Rossamund smiled sadly. How he wished he could provide the glimner a greater sense of safety. Instead he had things to tell that he knew would be hard for the poor man.
"I have to go too, Mister Numps," he began. "They're sending me away…"
"Oh… oh dear…" Numps sighed, sounding bewildered. He must have climbed higher in his distress, for his pallid face became closer. "Numps' friends all going… "
"The Master-of-Clerks called Billeting Day today," Rossamund confirmed, "and I am leaving to my cothouse-and there's nothing I can do about it."
"Tell Mister 'Pole-he won't let you be sent away. Even poor old limpling-head Numps knows it's too soon for prentices to go a-working. Write Mister 'Pole, he won't let you go-I have his address, see…" Numps rummaged about in pockets.
"I will… I will write him a letter," said Rossamund. "Maybe he can help us, even from the Considine. Things are so bad with his and the Marshal's leaving. You should stay hiding if you can, Mister Numps-the fortress is downside up. Will you be able to eat and all?"
"Ah, Mister Rossamund." Numps tapped his brow. "There are many things Numps knows that people don't think he knows. There is food a-plenty if you go to the right places." The glimner was oddly calm. "Besides, Cinnamon's friends are watching over Numps-a-hiding so you can reckon me as safe."
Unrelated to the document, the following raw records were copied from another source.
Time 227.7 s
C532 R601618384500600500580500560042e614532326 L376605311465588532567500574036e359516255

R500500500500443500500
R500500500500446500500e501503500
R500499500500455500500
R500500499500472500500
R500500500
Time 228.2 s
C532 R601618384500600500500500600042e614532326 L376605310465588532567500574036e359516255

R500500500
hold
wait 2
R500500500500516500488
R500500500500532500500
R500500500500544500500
Rossamund thought of the sparrow he had startled, pecking at the grate, and smiled. He did not know what help these little agents of the Duke of Sparrows might be-if that was indeed what they were.What did that kind of attention mean? He wanted to believe that goodly urchin-lords existed, that Numps was well looked out for, but the old common suspicions persisted.
A distant rataplan of the drums meant that mains was at an end and confinations about to begin.
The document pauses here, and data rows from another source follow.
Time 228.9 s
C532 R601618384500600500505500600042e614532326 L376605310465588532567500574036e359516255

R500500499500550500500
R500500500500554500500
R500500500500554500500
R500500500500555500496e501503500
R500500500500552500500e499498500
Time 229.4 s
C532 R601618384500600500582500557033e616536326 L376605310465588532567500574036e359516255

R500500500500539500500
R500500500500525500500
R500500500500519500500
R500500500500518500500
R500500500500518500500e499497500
"I must go, Mister Numps. We will both write to Mister Sebastipole, yes?"
"Yes."
"And you'll stay safe and secret, yes?"
"Yes."
Rossamund wanted to hug the glimner, but shyness and the grate prevented him. Instead he just stared into Numps' melancholy eyes, and the man stared back.
"Good-bye!" The prentice reluctantly turned to leave.
"Good-bye, Mister Rossamund," he heard the glimner call behind him. "Numps won't forget his new old friend-don't you forget him…"
"Never, Mister Numps!"
Heavy with fear for the glimner's fate, Rossamund ran back to the manse. For the rest of confinations he packed, stowed all he had ever possessed and prepared himself for leaving at first light. In the last few moments before douse-lanterns he lay on his cot and with his stylus hastily scratched out a letter on a blank page torn from the back of the peregrinat.
To Mister Sebastipole
Lamplighter's Agent amp; Falseman to the Lamplighter-Marshal of Winstermill
Epistra Scuthae
The Considine
The Patricine
2nd Heimio HIR 1601
Dear Mister Sebastipole,
I have no certainty this will make its way to you, but I try anyway.
I write to you, Mister Sebastipole, on the last night of my prenticing in Winstermill, for since you left with the Marshal, the Master-of-Clerks has taken all in hand and declared Billeting Day early. Tomorrow I travel to the cothouse of Wormstool. But it is not this that troubles me. It is rather Mister Numps that I am worried for.The Master-of-Clerks (he calls himself the Marshal-Subrogat now) destroyed Mister Numps' bloom (the stuff he was growing down in the deserted undercroft) the very day you departed, and Mister Numps (as I am sure you can well imagine) was sorely troubled. I managed to save a little part of it, but the baths are shattered and most of the bloom is dead. I fear for Mister Numps, that he isn't safe with only the good Doctor Crispus to watch out for him.Would there be any way you can help him, or even get him away from the manse?